Duquesne player who nearly died earns degree
APNews
Dec 16, 2009
Fittingly, Sam Ashaolu was standing on the court at a pregame shootaround, wearing his Duquesne University basketball sweats, when he received the best news of his life.
The former player who has inspired a college campus with his determination to graduate despite being the most seriously wounded of the five Duquesne basketball players shot in September 2006 will receive his college diploma on Thursday.
Ashaolu nearly died of head wounds in the horrific shootings that followed a dance, rocking an urban campus that had just been chosen as one of the nation's safest.
He needed multiple operations to save his life, endured seizures and recurring hospital stays and, months after his recovery was underway, was told he couldn't play again because it was too risky to remove bullet fragments lodged in his brain.
"At any given moment, I was told, I could go to sleep and not wake up," Ashaolu said Wednesday.
Many athletes might have become angry, given up, quit school and begun their adult life with a grudge that would last a lifetime. Instead, Ashaolu told Duquesne athletic director Greg Amodio and coach Ron Everhart he wanted to stay with the team in any role and return to as normal a college life as possible.

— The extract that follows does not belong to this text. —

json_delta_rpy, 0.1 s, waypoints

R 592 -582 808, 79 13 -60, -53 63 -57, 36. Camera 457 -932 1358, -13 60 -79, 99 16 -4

Then, remarkably, he did exactly that.
"If somebody would have told you while he was in that hospital bed, battling for his life, that he would have a college degree in three years, most people would have said that's not possible, that's unbelievable, that can't happen," Everhart said. "It's a modern-day miracle."

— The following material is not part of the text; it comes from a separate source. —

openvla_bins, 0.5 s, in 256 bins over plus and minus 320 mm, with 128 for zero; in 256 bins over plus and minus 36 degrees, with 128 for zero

Another player who was seriously wounded, Stuard Baldonado, left school without playing. Two others, Shawn James and Kojo Mensah, turned pro before their senior seasons in 2008-09 and didn't graduate. Ashaolu and Aaron Jackson, who received a minor wound, became close friends and helped turn around a Duquesne program that was 3-24 in 2005-06.
Jackson did it on the court as an all-Atlantic 10 guard who led the Dukes to a 21-13 record last season, the A-10 championship game and the NIT, where he scored 46 points during a double-overtime loss at Virginia Tech.
Ashaolu did it off the court, serving as a team manager, a teammate in pickup games and a role model for every college player who has experienced adversity.
"I overcame a lot," said Ashaolu, a 6-foot-7 power forward who played at Lake Region State College in North Dakota before transferring to Duquesne. "I hope it inspires some other kids who go through the same thing I went through to keep fighting."